As the wrangling over immigration reform intensifies in the US
Congress, the tech industry is lobbying hard to raise the limit on H-1B
visas, which allow non-US citizens with advanced skills and degrees in
"specialty occupations" to work in the country for up to six years.
Demand
is so great that the annual cap of 65,000 was hit last week, just days
after the application period opened. Technology companies support
raising the H-1B quota almost five-fold, to 3,00,000, arguing
universities are just not turning out enough American math and science
graduates and they need to cast their net abroad to stay competitive.
Yet
some US tech workers and academics say that the shortage of talent is
exaggerated, that many of the jobs could go to out-of-work computer
professionals in the United States, and that the programme serves mainly
as a source of cheap labour.
The
2,00,000-member US chapter of the Institute of Electrical and
Electronics Engineers rejects the claim of a broad shortage of tech
workers and opposes more H-1Bs.
"What these
companies are doing is to replace Americans with lower-cost foreign
workers," says Russ Harrison, senior legislative representative at the
IEEE.
Rather than more H-1B visas, the group
favours giving foreign workers permanent residency, which Harrison said
would help boost wages and increase job mobility for newcomers.

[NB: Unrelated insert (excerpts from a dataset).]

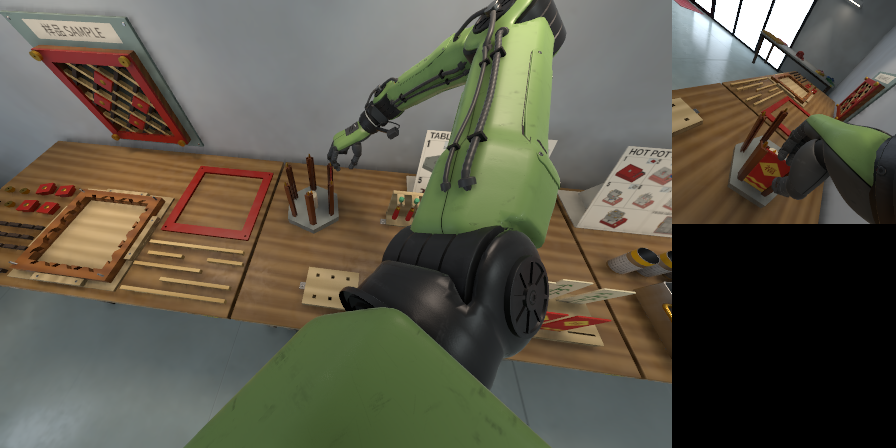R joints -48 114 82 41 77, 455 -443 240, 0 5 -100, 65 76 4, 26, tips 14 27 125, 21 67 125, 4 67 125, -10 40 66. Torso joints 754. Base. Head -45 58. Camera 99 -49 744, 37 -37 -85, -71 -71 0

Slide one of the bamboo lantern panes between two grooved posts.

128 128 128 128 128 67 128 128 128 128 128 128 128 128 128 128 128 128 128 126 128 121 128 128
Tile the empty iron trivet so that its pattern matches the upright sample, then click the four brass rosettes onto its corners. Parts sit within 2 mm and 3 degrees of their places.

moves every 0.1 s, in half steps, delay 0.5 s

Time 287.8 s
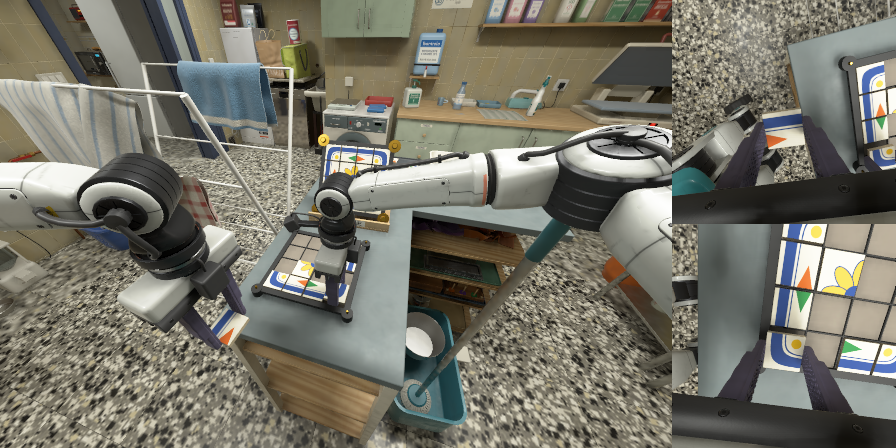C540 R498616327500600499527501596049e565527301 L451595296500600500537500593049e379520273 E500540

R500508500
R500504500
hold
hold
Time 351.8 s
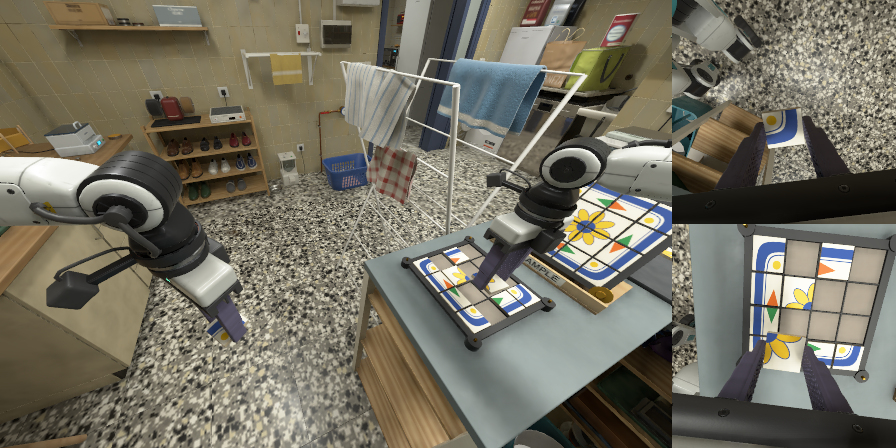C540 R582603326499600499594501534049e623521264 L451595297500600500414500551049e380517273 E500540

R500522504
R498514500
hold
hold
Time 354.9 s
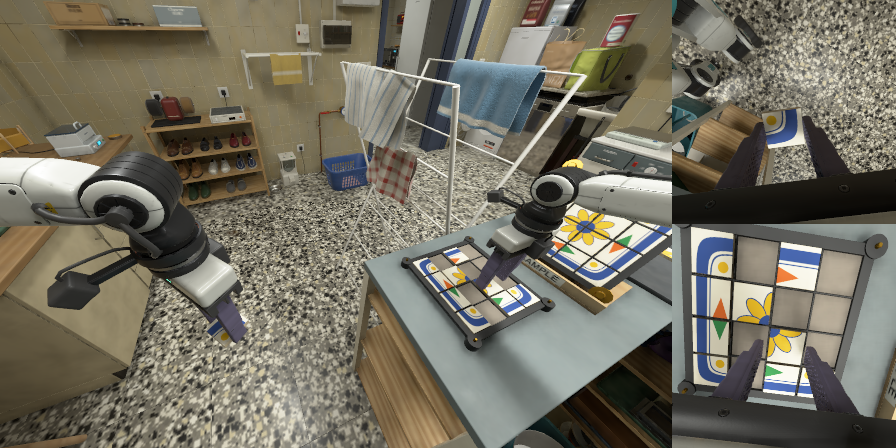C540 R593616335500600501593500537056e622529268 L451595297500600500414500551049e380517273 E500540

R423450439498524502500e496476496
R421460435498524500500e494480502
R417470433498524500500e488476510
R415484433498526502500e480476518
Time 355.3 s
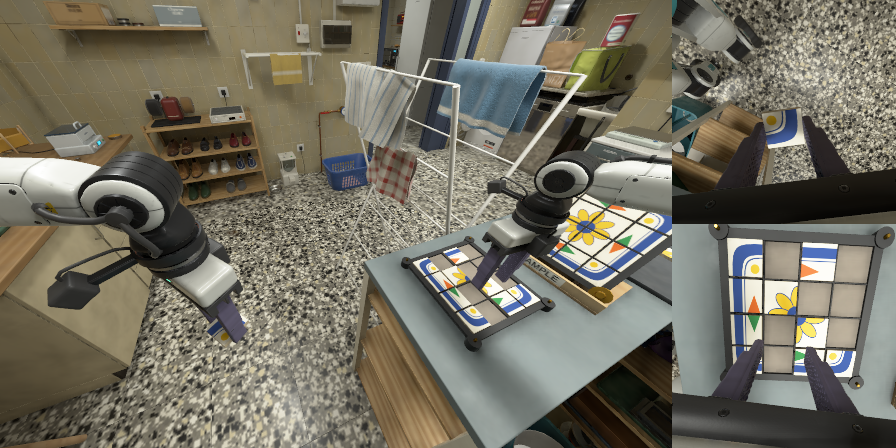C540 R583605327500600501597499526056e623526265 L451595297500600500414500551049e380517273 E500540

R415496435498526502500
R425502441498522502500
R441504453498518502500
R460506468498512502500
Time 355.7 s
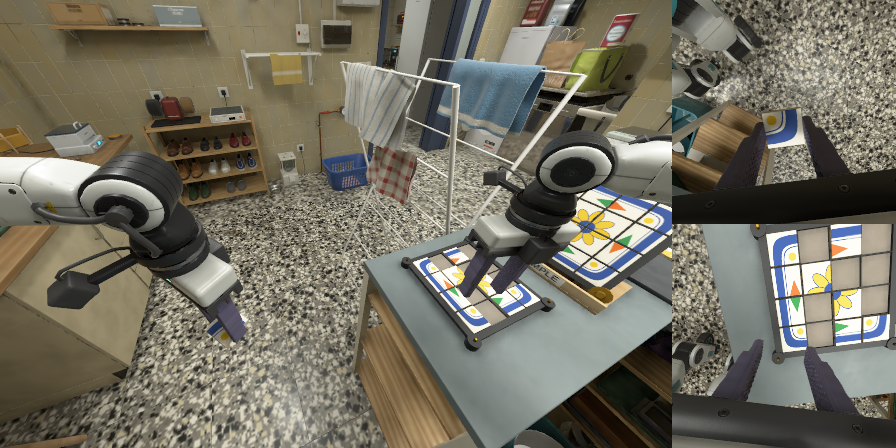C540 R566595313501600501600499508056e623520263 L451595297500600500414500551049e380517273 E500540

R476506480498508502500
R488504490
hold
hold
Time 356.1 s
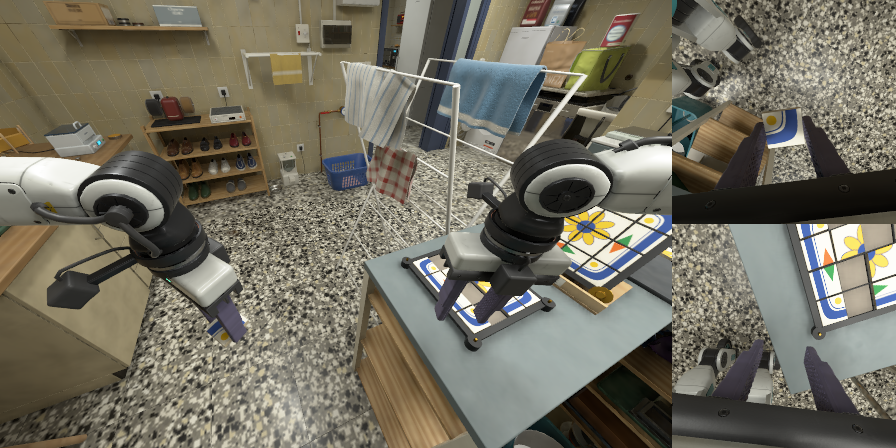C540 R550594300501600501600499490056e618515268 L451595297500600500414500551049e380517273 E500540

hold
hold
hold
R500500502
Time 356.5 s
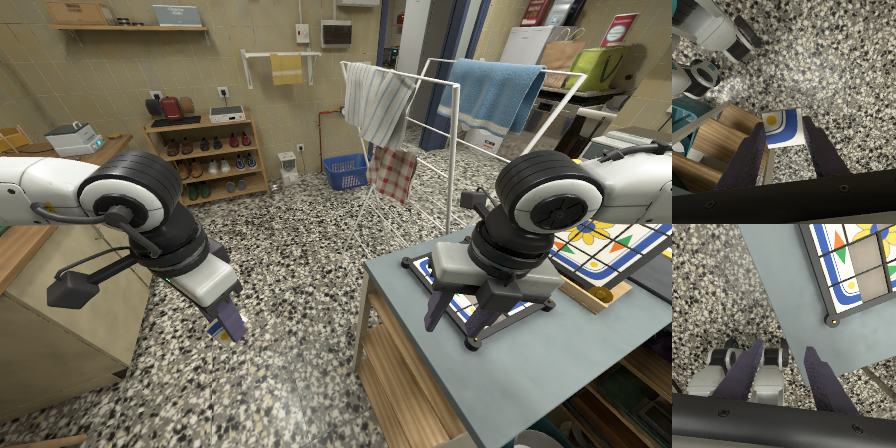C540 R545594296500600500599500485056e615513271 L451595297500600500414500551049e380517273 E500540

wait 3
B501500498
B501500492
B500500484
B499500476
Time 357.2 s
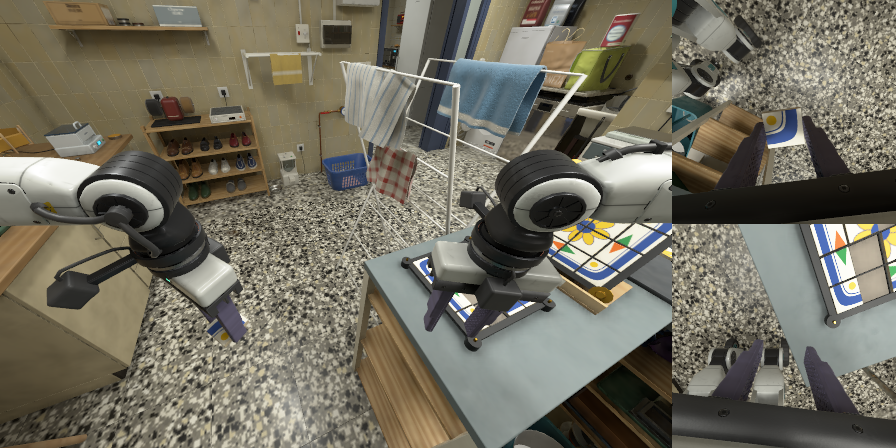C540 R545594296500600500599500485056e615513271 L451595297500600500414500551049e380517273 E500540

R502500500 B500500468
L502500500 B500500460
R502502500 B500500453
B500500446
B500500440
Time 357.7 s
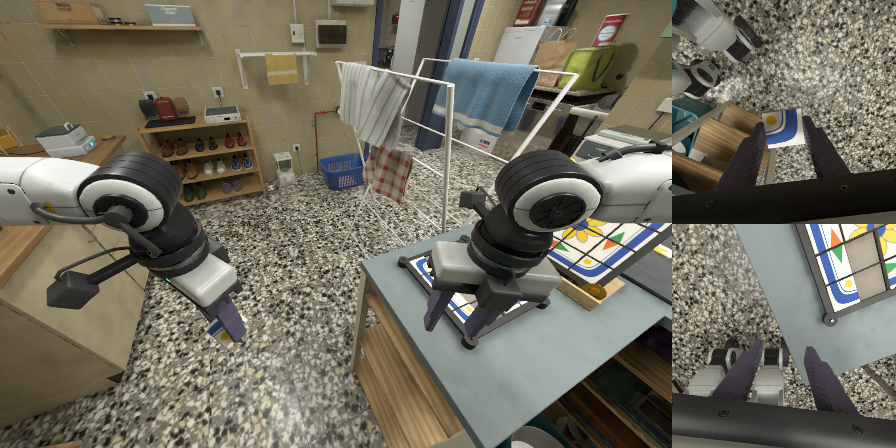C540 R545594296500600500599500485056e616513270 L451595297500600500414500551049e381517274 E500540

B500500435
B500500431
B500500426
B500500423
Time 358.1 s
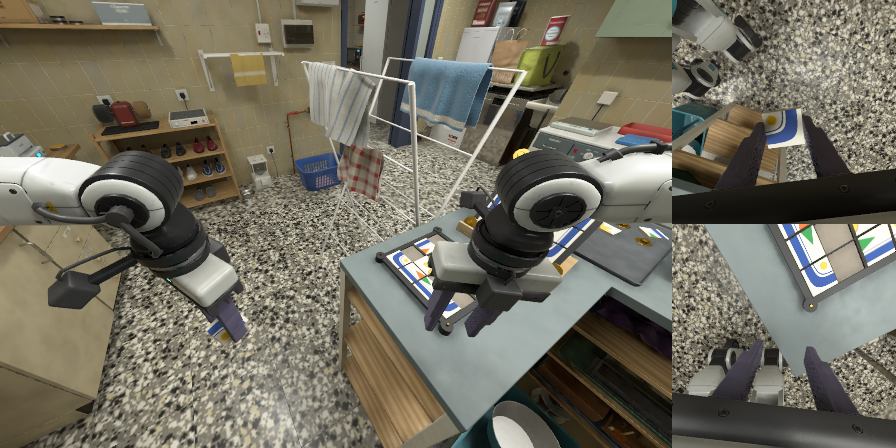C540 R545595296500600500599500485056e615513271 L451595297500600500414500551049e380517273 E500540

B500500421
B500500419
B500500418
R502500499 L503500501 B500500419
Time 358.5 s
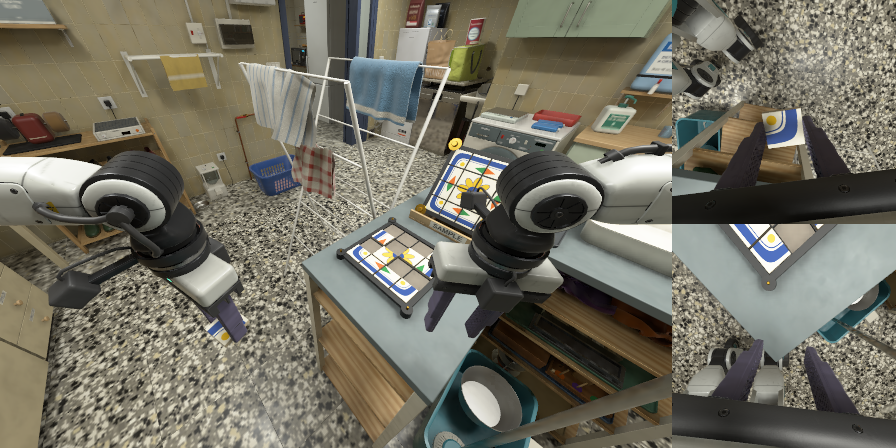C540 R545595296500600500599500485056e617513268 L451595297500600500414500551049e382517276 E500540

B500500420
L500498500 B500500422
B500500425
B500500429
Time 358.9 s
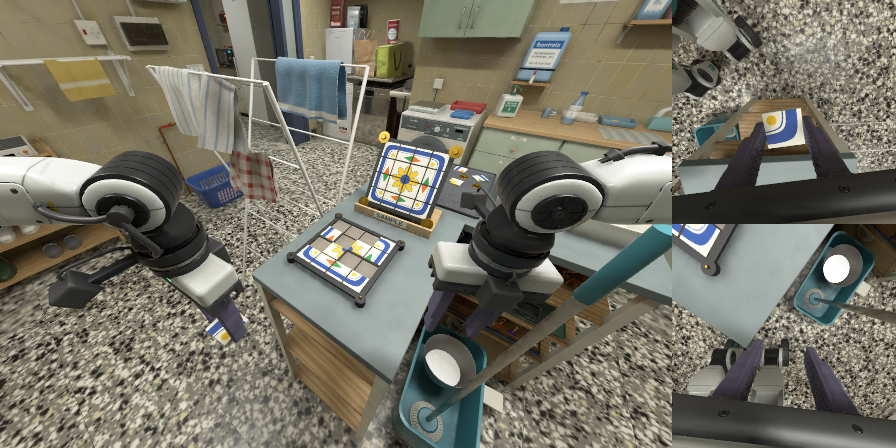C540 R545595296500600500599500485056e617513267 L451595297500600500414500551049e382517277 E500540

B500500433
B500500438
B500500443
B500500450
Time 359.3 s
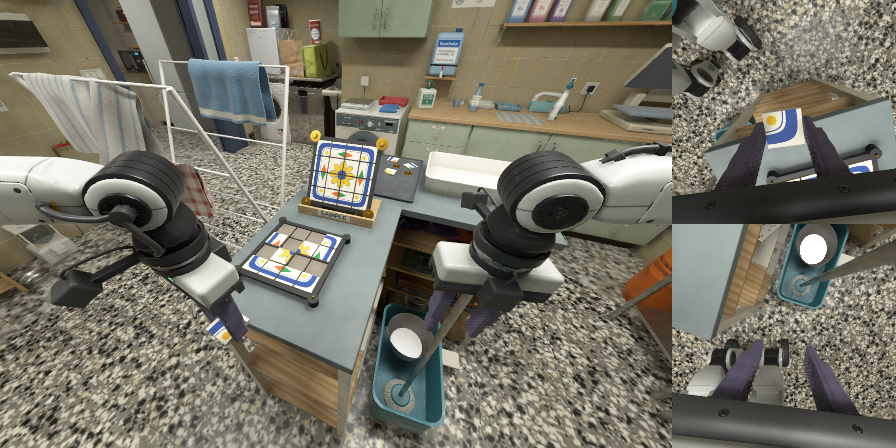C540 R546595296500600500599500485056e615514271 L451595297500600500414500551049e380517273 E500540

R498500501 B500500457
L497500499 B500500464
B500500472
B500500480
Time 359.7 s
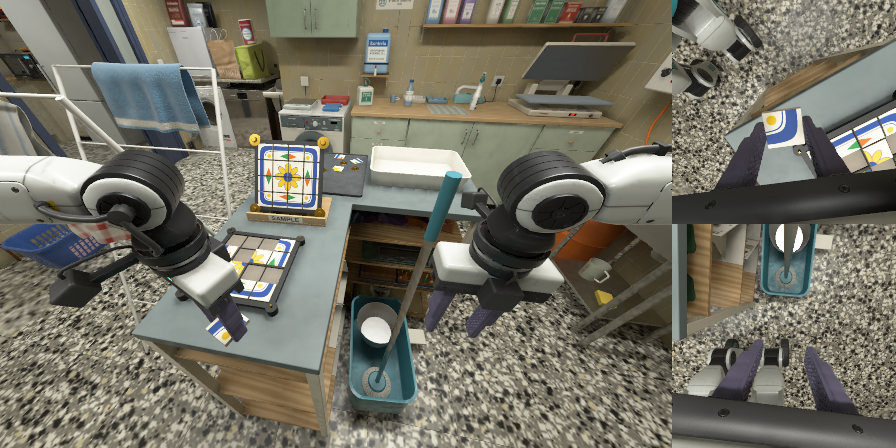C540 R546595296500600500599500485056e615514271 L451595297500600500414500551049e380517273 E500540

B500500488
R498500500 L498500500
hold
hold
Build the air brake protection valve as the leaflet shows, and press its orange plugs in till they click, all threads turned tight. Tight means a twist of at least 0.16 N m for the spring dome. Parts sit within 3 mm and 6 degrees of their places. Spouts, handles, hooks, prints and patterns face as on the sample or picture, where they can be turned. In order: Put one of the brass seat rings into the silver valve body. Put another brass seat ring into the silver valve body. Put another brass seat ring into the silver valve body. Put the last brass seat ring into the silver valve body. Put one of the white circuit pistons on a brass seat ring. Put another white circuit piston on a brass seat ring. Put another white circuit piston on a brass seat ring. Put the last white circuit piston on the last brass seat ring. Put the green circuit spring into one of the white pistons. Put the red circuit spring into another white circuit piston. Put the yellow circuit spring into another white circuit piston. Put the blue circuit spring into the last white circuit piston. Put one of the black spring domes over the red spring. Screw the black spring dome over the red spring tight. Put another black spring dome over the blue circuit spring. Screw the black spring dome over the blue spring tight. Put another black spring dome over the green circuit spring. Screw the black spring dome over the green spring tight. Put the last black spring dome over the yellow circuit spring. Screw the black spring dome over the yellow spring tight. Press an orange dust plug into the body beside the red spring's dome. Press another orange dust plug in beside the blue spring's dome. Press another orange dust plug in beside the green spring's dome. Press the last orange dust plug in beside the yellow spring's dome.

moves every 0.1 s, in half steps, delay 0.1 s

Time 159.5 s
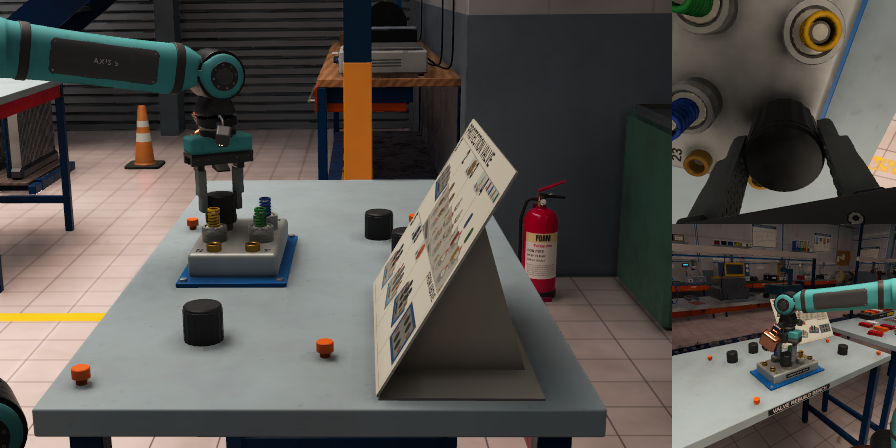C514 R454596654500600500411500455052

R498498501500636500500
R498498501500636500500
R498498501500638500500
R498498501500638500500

In Silicon Valley, stories of ferocious competition for engineering workers and a lack of qualified job-seekers abound.
Tech
companies point to an unemployment rate of around 3.5 percent for those
with advanced computer and math experience, less than half the national
rate, though in line with other professional occupations.
But
wages in the tech industry are rising more slowly than those in the
economy as a whole. For example, pay for applications software
developers, a specialty in high demand, have risen just 8.9 percent in
the five years through mid-2012, compared with a 12.5 percent increase
for all occupations in the US economy.
"It is
extraordinarily unlikely for a severe shortage to happen in a way that
doesn't result in very large wage increases," said Kirk Doran, an
economist at the University of Notre Dame who studies immigration and
labour.
"We know what a labour shortage looks
like: there should be both much lower unemployment than other
professions and much higher wage growth. If either of these are not
present, then I don't buy the shortage hypothesis."
Others
say that when industries grow fast, wage growth can be stifled because
of an influx of relatively inexperienced and lower-paid workers.
"Even
if you look at data from one year to the next, it may not tell you what
you think," said Stuart Anderson, executive director of the National
Foundation for American Policy, a think tank backed by the
pro-entrepreneurship Kauffman Foundation and others. He says
sub-industries sometimes move from one category to another one, and that
industries are growing more specialised, complicating the data.